Essa síndrome costuma aparecer com maior frequência em profissionais que mantêm uma relação constante e direta com outras pessoas e que estão expostos a uma sobrecarga de trabalho. Isso acontece principalmente quando esta atividade é considerada de ajuda, desenvolvida por profissionais como médicos, enfermeiros, professores (BORGES; CARLOTTO, 2004). As primeiras investigações da Síndrome de Burnout foram realizadas com profissionais que exerciam funções de ajuda, como trabalhadores envolvidos com assistência social, enfermagem e educação (CARLOTTO, 2001) e vários estudos têm demonstrado que o Burnout incide principalmente sobre estes profissionais, que prestam assistência ou são responsáveis pelo desenvolvimento ou cuidado de outros.
Para Gil-Monte e Peiró (1997), as características pessoais não seriam em si mesmo desencadeantes do Burnout, mas facilitadores ou inibidores da ação dos agentes estressores. As análises realizadas pela ótica de gênero, em sua maioria, apontam que não tem havido unanimidade quanto à possibilidade de maior incidência no que diz respeito ao sexo. De modo geral as mulheres têm apresentado pontuações mais elevadas em exaustão emocional e os homens em despersonalização (BENEVIDES-PEREIRA, 2002). Tais diferenças podem ter uma explicação nos papéis socialmente aceitos. O fato de as mulheres expressarem mais livremente suas emoções poderia vir a ser uma fonte de expressão de suas dificuldades e conflitos, aliviando os sentimentos de raiva, hostilidade e indignação, enquanto no sexo masculino, sem esta possibilidade ('homem não chora'), estas emoções acabariam sendo expressas, de forma inadequada, depois de atingir um nível insuportável. A elevação da exaustão emocional no sexo feminino poderia também ocorrer pela dupla jornada de trabalho (a profissional e a do lar) a que a maioria está sujeita (BENEVIDES-PEREIRA, 2002). Outro fator a considerar reside nas questões da relação histórica entre algumas profissões e gênero, uma vez que algumas são predominantemente masculinas, como a de policiais ou bombeiros, e outras femininas, como a docência ou enfermagem (MASLACH; LEITER, 1997).
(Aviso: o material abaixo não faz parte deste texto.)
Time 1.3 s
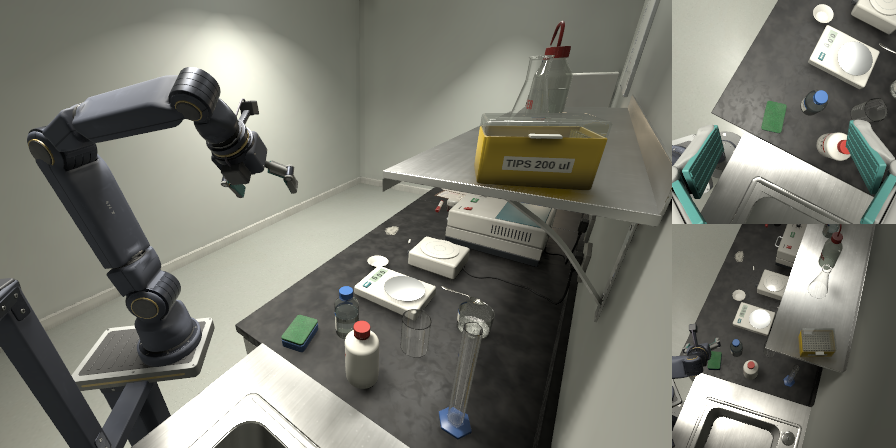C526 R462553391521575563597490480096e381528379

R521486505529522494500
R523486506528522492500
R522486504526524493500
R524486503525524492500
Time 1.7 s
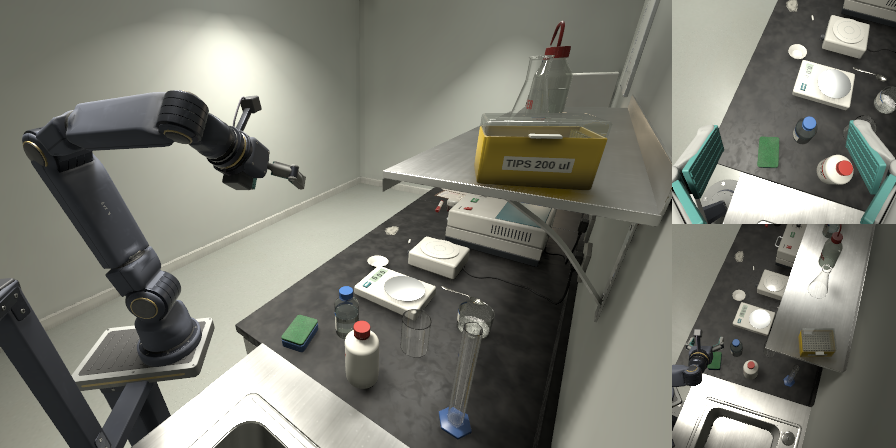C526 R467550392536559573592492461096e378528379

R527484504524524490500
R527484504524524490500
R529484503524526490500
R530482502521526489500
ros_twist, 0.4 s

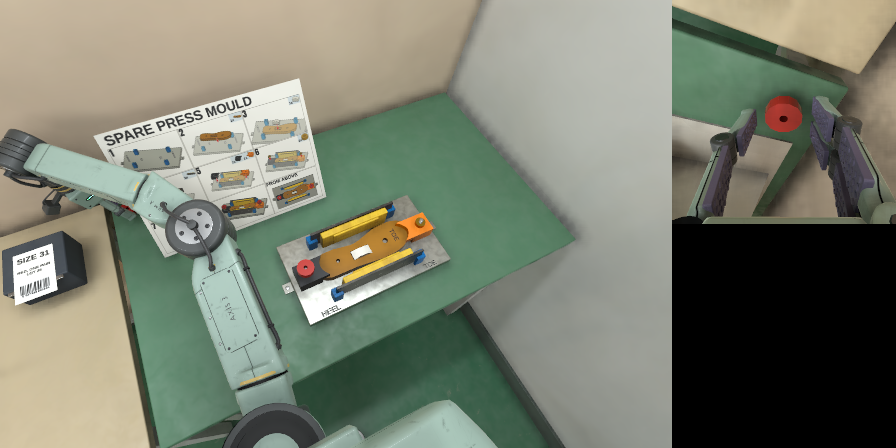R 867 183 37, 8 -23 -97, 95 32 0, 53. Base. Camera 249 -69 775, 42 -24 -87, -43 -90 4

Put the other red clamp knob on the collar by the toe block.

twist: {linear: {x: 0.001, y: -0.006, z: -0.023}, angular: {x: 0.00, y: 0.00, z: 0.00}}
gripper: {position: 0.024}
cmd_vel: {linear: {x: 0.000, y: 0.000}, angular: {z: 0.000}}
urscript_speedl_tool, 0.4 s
Algumas pesquisas relatam maior propensão ao Burnout nas pessoas que possuem nível educacional mais elevado. Nesses grupos, as pontuações de Exaustão Emocional e Despersonalização encontram-se mais elevadas que em grupos com menos grau de escolaridade, assim como para a escala de Realização Profissional, em que os com menos escolaridade sentem-se menos realizados. A realização pessoal no trabalho pode estar relacionada ao status e o reconhecimento de que gozam muitas profissões de nível superior (MASLACH; LEITER, 1997).
No aspecto tempo de profissão não se encontra concordância na literatura, pois enquanto alguns autores descrevem o Burnout como um processo de desgaste que se desenvolve com o tempo, outros têm apontado maior incidência nos que ingressam no mercado de trabalho, possivelmente devido à pouca experiência na profissão, por não haver ainda desenvolvido formas de enfrentamento adequadas às situações, ou ainda fatores associados à pouca idade (CODO; VASQUES-MENEZES, 1999). Quanto ao turno de trabalho, segundo Peiró (1999), o trabalho por turnos e o trabalho noturno chegam a afetar cerca de 20% dos trabalhadores, acarretando diversos transtornos, tanto físicos como psicológicos, estando mais propensos os que precisam efetuar mudanças em períodos curtos de tempo. A sobrecarga de trabalho tem sido uma das variáveis mais apontadas como predisponentes ao Burnout, pois diz respeito tanto à quantidade como à qualidade excessiva de demandas, que ultrapassam a capacidade de desempenho, por insuficiência técnica, de tempo ou da infraestrutura organizacional (GIL-MONTE; PEIRÓ, 1997).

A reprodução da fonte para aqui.